Sie sind begeisterter MotoGP Fan und wollen noch mehr über das Motorrad-Ereignis des Jahres erfahren, als Sie im TV ohnehin sehen können? Dann sind Sie hier genau richtig. In einer 9-teiligen Kolumne geben die MotoGP-Experten von ServusTV, Alex Hofmann, Stefan Bradl und Gustl Auinger, spannende Hintergrundinfos und interessante Einblicke in die Welt der MotoGP.
Für die MotoGP stellen die ersten drei Rennen mit drei verschiedenen Siegern auf drei unterschiedlichen Fabrikaten den perfekten Start in die Saison dar. Klar ist das Paket Honda-Márquez jenes, das es zu schlagen gilt. Derzeit steht der Weltmeister allerdings nur auf dem vierten Gesamtrang, in der Meisterschaft ist noch alles drinnen. Alles wird enger, alles schiebt sich zusammen, bessere und spannendere Voraussetzungen hätten wir uns nicht wünschen können.
Mit dem Europa-Auftakt in Jerez geht die Saison erst so richtig los. Nun kommen Strecken, die die Fahrer bestens kennen und auf denen sie permanent testen. Die Rennen auf dem Kernkontinent der MotoGP bedeuten mehr Stimmung, mehr Platz, eigene Motorhomes, größere Hospitality, schlicht ein höherer Wohlfühlfaktor. Schließlich ist es bei diesem anstrengenden Sport sehr wichtig, dass man auch seine Ruhephasen bekommt. 12 von 19 Rennen finden in Europa statt und speziell Spanien, das neben Jerez drei weitere Grand Prix austrägt, hat die wohl größte Affinität zu unserem Sport. Die ganze iberische Halbinsel wird auf Mopeds zur Strecke fahren, die Zuschauerzahlen dürften sich wieder in Richtung 80.000 bis 100.000 bewegen.

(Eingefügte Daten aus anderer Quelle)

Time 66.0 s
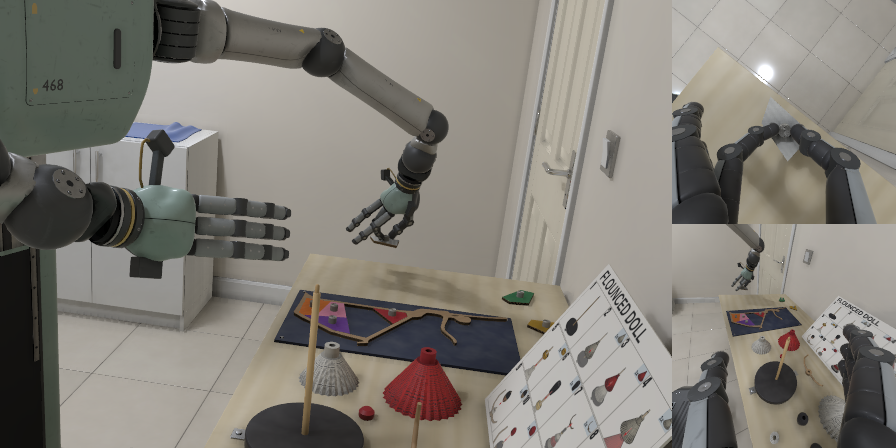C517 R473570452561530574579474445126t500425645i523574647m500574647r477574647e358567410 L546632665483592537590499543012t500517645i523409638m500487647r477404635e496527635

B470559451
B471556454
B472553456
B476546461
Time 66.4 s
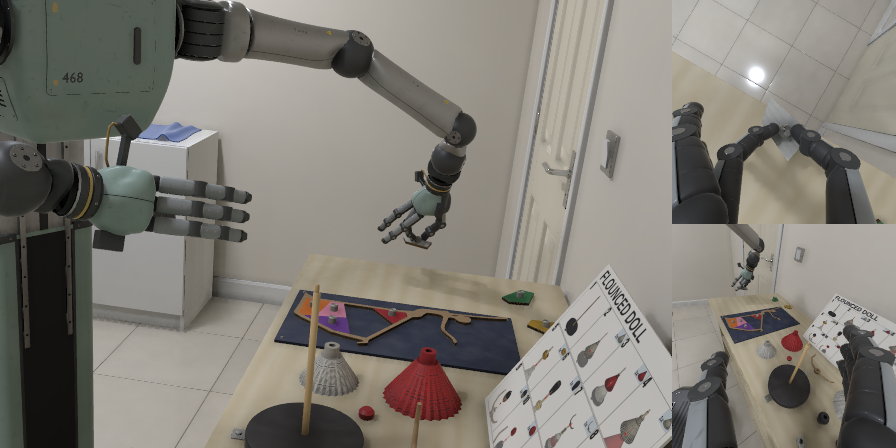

Zwar weisen auch die Amerikaner mit Legenden wie Kenny Roberts, Kevin Schwantz, Wayne Rainey und dem vor zwei Jahren verstorbenen Nicky Hayden eine lange Tradition und eine nach wie vor große Begeisterung auf, nachwuchsmäßig tut sich aber momentan nicht viel. Auch in Japan gibt es ein Faible für den Motorradrennsport, wie an den zahlreichen Herstellern zu sehen ist, mit Takaaki Nakagami stellt man derzeit aber nur einen Fahrer in der MotoGP. Doch vor zehn Jahren, bevor Valentino Rossi seine VR46-Akademie gründete, war die Situation in Italien nicht wesentlich anders. Es stellt sich immer die Frage, wie die verschiedenen Länder an den Sport herangehen bzw. wie sehr "Helikopter-Eltern" es zulassen, dass ihre Kinder die Knochen riskieren.
Die aktuellen Fahrer freuen sich jedenfalls auf die Europa-Rennen, u.a. weil sie besser kalkulieren können. Sie wissen, welche Strecken sie mögen und wie gut ihr Bike wo funktioniert. In Übersee sind den Teams oft die Hände gebunden. Wenn irgendetwas technisch nicht passt, kann man nicht sofort reagieren. Jetzt besteht die Möglichkeit, sich ein entsprechendes Teil quasi über Nacht einfliegen zu lassen, da alle Rennställe über Niederlassungen in Europa verfügen. Und nach Jerez kommen die Piloten besonders gern, der Kurs zählt zu den absoluten Fahrerstrecken - ohne lange Geraden, mit engen Haarnadeln und vielen schnellen Kurven. Hier ist Bike-Handling gefragt, die Power kann man hingegen nicht wirklich ausspielen.
Sportlich muss man beim Großen Preis von Spanien Marc Márquez wieder ganz oben auf der Rechnung haben. Doch auch wenn er mit gewohnter Leidenschaft fahren und die Passion der Fans in seiner Heimat spüren wird, dürfte er sich ein Sicherheitsnetz aufbauen und in Alarmbereitschaft sein. Ein weiterer Nuller wie zuletzt in Texas würde ihn mächtig unter Druck setzen. Álex Rins wird wiederum nach seinem Premierensieg in Austin extrem motiviert sein und langsam dürfte auch Jorge Lorenzo aufwachen. Er hat sicher die letzen Wochen genutzt, um weiter an seiner Fitness zu arbeiten. Generell haben wir ein sehr breites Feld an Favoriten. Für Dovizioso, Rossi, Viñales und Rins wird es womöglich sogar leichter, wenn sie merken, dass Márquez ein bisschen auf der Bremse steht.
Alex Hofmann ist ehemaliger deutscher Motorradrennfahrer und TV-Moderator. In der neuen MotoGP-Saison berichtet er wieder als Experte und Kommentator für ServusTV live aus der Boxengasse.